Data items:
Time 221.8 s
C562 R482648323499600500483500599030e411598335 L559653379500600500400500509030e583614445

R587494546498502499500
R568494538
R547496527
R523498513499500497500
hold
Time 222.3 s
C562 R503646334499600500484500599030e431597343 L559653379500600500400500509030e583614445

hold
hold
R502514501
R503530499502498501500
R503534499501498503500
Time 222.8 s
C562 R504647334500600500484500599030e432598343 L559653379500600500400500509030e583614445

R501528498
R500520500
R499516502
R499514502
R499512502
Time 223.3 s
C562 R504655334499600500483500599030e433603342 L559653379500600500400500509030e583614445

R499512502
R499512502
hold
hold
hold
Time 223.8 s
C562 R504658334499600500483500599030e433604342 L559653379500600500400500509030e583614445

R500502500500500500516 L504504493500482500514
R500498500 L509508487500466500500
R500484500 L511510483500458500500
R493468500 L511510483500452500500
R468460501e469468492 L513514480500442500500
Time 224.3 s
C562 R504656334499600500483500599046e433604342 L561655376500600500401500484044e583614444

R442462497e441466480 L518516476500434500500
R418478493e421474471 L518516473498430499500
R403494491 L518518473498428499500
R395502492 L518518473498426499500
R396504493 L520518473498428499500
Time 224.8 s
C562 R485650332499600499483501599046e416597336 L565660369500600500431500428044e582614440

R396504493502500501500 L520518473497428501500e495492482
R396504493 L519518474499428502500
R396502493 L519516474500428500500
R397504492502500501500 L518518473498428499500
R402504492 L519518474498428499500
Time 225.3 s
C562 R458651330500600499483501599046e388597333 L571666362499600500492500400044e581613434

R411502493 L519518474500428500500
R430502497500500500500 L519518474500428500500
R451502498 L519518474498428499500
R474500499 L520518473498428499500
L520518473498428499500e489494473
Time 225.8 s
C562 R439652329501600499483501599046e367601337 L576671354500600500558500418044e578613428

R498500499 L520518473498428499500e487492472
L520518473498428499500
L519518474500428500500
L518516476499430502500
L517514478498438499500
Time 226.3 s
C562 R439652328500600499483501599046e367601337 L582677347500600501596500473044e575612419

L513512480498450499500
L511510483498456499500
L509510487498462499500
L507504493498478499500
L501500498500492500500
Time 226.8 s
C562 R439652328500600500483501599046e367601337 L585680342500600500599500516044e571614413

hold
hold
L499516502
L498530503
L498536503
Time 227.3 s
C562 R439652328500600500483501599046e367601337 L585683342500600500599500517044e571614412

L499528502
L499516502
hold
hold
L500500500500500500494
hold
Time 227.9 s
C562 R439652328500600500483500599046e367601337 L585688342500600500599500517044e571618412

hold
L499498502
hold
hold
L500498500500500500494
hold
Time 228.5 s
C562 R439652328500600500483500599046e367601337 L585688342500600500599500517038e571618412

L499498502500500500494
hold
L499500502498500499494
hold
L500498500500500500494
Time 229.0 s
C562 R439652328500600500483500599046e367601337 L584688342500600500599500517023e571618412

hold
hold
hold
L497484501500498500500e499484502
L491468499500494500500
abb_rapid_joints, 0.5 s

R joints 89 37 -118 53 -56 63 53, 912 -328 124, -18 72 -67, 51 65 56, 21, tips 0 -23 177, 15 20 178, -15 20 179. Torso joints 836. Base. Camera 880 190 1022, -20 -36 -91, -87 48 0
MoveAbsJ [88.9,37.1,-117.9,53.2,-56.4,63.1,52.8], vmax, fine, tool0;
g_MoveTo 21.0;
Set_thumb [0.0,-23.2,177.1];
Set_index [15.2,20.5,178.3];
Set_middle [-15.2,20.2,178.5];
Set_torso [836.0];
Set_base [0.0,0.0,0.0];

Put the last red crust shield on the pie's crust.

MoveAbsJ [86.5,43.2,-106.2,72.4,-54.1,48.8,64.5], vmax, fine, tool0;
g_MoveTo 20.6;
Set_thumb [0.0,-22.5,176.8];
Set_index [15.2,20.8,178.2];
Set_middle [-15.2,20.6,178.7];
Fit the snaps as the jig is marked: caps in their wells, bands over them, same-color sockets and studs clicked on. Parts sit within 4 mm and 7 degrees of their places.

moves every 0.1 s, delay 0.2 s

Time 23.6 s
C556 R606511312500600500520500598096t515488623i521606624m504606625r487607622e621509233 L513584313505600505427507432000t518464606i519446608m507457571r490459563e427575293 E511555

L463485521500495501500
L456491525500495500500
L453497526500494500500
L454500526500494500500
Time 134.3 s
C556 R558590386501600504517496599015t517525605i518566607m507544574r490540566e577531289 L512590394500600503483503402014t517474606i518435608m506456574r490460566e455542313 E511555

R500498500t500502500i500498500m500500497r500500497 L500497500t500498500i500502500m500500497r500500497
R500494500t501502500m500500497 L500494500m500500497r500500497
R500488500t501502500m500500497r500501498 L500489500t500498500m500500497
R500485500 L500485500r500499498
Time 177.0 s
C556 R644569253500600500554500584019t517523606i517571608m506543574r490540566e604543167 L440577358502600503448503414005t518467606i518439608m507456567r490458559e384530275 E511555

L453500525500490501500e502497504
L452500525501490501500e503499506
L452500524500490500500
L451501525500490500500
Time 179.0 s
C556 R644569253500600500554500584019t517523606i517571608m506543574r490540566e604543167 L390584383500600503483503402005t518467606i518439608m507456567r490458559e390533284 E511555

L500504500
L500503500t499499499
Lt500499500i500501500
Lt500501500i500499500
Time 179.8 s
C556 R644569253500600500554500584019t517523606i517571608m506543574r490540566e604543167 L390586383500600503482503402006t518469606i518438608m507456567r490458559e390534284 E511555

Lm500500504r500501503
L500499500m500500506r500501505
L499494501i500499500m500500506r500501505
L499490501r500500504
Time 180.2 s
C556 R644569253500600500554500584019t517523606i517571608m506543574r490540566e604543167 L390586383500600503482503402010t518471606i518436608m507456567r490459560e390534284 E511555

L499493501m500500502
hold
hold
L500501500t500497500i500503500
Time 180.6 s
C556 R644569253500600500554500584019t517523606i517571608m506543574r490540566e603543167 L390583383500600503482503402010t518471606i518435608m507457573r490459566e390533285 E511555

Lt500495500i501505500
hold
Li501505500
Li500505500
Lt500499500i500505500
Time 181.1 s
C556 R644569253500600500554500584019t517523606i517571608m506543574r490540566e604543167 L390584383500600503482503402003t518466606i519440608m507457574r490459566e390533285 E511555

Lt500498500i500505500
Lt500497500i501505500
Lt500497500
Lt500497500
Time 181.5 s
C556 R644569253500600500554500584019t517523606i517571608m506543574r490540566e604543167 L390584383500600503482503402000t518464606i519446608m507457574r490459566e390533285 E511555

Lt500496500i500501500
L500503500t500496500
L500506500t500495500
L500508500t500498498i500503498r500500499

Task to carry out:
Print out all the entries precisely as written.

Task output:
Time 221.8 s
C562 R482648323499600500483500599030e411598335 L559653379500600500400500509030e583614445

R587494546498502499500
R568494538
R547496527
R523498513499500497500
hold
Time 222.3 s
C562 R503646334499600500484500599030e431597343 L559653379500600500400500509030e583614445

hold
hold
R502514501
R503530499502498501500
R503534499501498503500
Time 222.8 s
C562 R504647334500600500484500599030e432598343 L559653379500600500400500509030e583614445

R501528498
R500520500
R499516502
R499514502
R499512502
Time 223.3 s
C562 R504655334499600500483500599030e433603342 L559653379500600500400500509030e583614445

R499512502
R499512502
hold
hold
hold
Time 223.8 s
C562 R504658334499600500483500599030e433604342 L559653379500600500400500509030e583614445

R500502500500500500516 L504504493500482500514
R500498500 L509508487500466500500
R500484500 L511510483500458500500
R493468500 L511510483500452500500
R468460501e469468492 L513514480500442500500
Time 224.3 s
C562 R504656334499600500483500599046e433604342 L561655376500600500401500484044e583614444

R442462497e441466480 L518516476500434500500
R418478493e421474471 L518516473498430499500
R403494491 L518518473498428499500
R395502492 L518518473498426499500
R396504493 L520518473498428499500
Time 224.8 s
C562 R485650332499600499483501599046e416597336 L565660369500600500431500428044e582614440

R396504493502500501500 L520518473497428501500e495492482
R396504493 L519518474499428502500
R396502493 L519516474500428500500
R397504492502500501500 L518518473498428499500
R402504492 L519518474498428499500
Time 225.3 s
C562 R458651330500600499483501599046e388597333 L571666362499600500492500400044e581613434

R411502493 L519518474500428500500
R430502497500500500500 L519518474500428500500
R451502498 L519518474498428499500
R474500499 L520518473498428499500
L520518473498428499500e489494473
Time 225.8 s
C562 R439652329501600499483501599046e367601337 L576671354500600500558500418044e578613428

R498500499 L520518473498428499500e487492472
L520518473498428499500
L519518474500428500500
L518516476499430502500
L517514478498438499500
Time 226.3 s
C562 R439652328500600499483501599046e367601337 L582677347500600501596500473044e575612419

L513512480498450499500
L511510483498456499500
L509510487498462499500
L507504493498478499500
L501500498500492500500
Time 226.8 s
C562 R439652328500600500483501599046e367601337 L585680342500600500599500516044e571614413

hold
hold
L499516502
L498530503
L498536503
Time 227.3 s
C562 R439652328500600500483501599046e367601337 L585683342500600500599500517044e571614412

L499528502
L499516502
hold
hold
L500500500500500500494
hold
Time 227.9 s
C562 R439652328500600500483500599046e367601337 L585688342500600500599500517044e571618412

hold
L499498502
hold
hold
L500498500500500500494
hold
Time 228.5 s
C562 R439652328500600500483500599046e367601337 L585688342500600500599500517038e571618412

L499498502500500500494
hold
L499500502498500499494
hold
L500498500500500500494
Time 229.0 s
C562 R439652328500600500483500599046e367601337 L584688342500600500599500517023e571618412

hold
hold
hold
L497484501500498500500e499484502
L491468499500494500500
abb_rapid_joints, 0.5 s

R joints 89 37 -118 53 -56 63 53, 912 -328 124, -18 72 -67, 51 65 56, 21, tips 0 -23 177, 15 20 178, -15 20 179. Torso joints 836. Base. Camera 880 190 1022, -20 -36 -91, -87 48 0
MoveAbsJ [88.9,37.1,-117.9,53.2,-56.4,63.1,52.8], vmax, fine, tool0;
g_MoveTo 21.0;
Set_thumb [0.0,-23.2,177.1];
Set_index [15.2,20.5,178.3];
Set_middle [-15.2,20.2,178.5];
Set_torso [836.0];
Set_base [0.0,0.0,0.0];

Put the last red crust shield on the pie's crust.

MoveAbsJ [86.5,43.2,-106.2,72.4,-54.1,48.8,64.5], vmax, fine, tool0;
g_MoveTo 20.6;
Set_thumb [0.0,-22.5,176.8];
Set_index [15.2,20.8,178.2];
Set_middle [-15.2,20.6,178.7];
Fit the snaps as the jig is marked: caps in their wells, bands over them, same-color sockets and studs clicked on. Parts sit within 4 mm and 7 degrees of their places.

moves every 0.1 s, delay 0.2 s

Time 23.6 s
C556 R606511312500600500520500598096t515488623i521606624m504606625r487607622e621509233 L513584313505600505427507432000t518464606i519446608m507457571r490459563e427575293 E511555

L463485521500495501500
L456491525500495500500
L453497526500494500500
L454500526500494500500
Time 134.3 s
C556 R558590386501600504517496599015t517525605i518566607m507544574r490540566e577531289 L512590394500600503483503402014t517474606i518435608m506456574r490460566e455542313 E511555

R500498500t500502500i500498500m500500497r500500497 L500497500t500498500i500502500m500500497r500500497
R500494500t501502500m500500497 L500494500m500500497r500500497
R500488500t501502500m500500497r500501498 L500489500t500498500m500500497
R500485500 L500485500r500499498
Time 177.0 s
C556 R644569253500600500554500584019t517523606i517571608m506543574r490540566e604543167 L440577358502600503448503414005t518467606i518439608m507456567r490458559e384530275 E511555

L453500525500490501500e502497504
L452500525501490501500e503499506
L452500524500490500500
L451501525500490500500
Time 179.0 s
C556 R644569253500600500554500584019t517523606i517571608m506543574r490540566e604543167 L390584383500600503483503402005t518467606i518439608m507456567r490458559e390533284 E511555

L500504500
L500503500t499499499
Lt500499500i500501500
Lt500501500i500499500
Time 179.8 s
C556 R644569253500600500554500584019t517523606i517571608m506543574r490540566e604543167 L390586383500600503482503402006t518469606i518438608m507456567r490458559e390534284 E511555

Lm500500504r500501503
L500499500m500500506r500501505
L499494501i500499500m500500506r500501505
L499490501r500500504
Time 180.2 s
C556 R644569253500600500554500584019t517523606i517571608m506543574r490540566e604543167 L390586383500600503482503402010t518471606i518436608m507456567r490459560e390534284 E511555

L499493501m500500502
hold
hold
L500501500t500497500i500503500
Time 180.6 s
C556 R644569253500600500554500584019t517523606i517571608m506543574r490540566e603543167 L390583383500600503482503402010t518471606i518435608m507457573r490459566e390533285 E511555

Lt500495500i501505500
hold
Li501505500
Li500505500
Lt500499500i500505500
Time 181.1 s
C556 R644569253500600500554500584019t517523606i517571608m506543574r490540566e604543167 L390584383500600503482503402003t518466606i519440608m507457574r490459566e390533285 E511555

Lt500498500i500505500
Lt500497500i501505500
Lt500497500
Lt500497500
Time 181.5 s
C556 R644569253500600500554500584019t517523606i517571608m506543574r490540566e604543167 L390584383500600503482503402000t518464606i519446608m507457574r490459566e390533285 E511555

Lt500496500i500501500
L500503500t500496500
L500506500t500495500
L500508500t500498498i500503498r500500499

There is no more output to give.